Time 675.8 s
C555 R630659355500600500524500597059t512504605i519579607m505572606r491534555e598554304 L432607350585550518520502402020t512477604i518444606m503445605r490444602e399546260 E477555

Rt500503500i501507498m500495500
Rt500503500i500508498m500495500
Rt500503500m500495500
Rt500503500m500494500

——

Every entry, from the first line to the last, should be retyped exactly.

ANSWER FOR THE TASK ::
Time 675.8 s
C555 R630659355500600500524500597059t512504605i519579607m505572606r491534555e598554304 L432607350585550518520502402020t512477604i518444606m503445605r490444602e399546260 E477555

Rt500503500i501507498m500495500
Rt500503500i500508498m500495500
Rt500503500m500495500
Rt500503500m500494500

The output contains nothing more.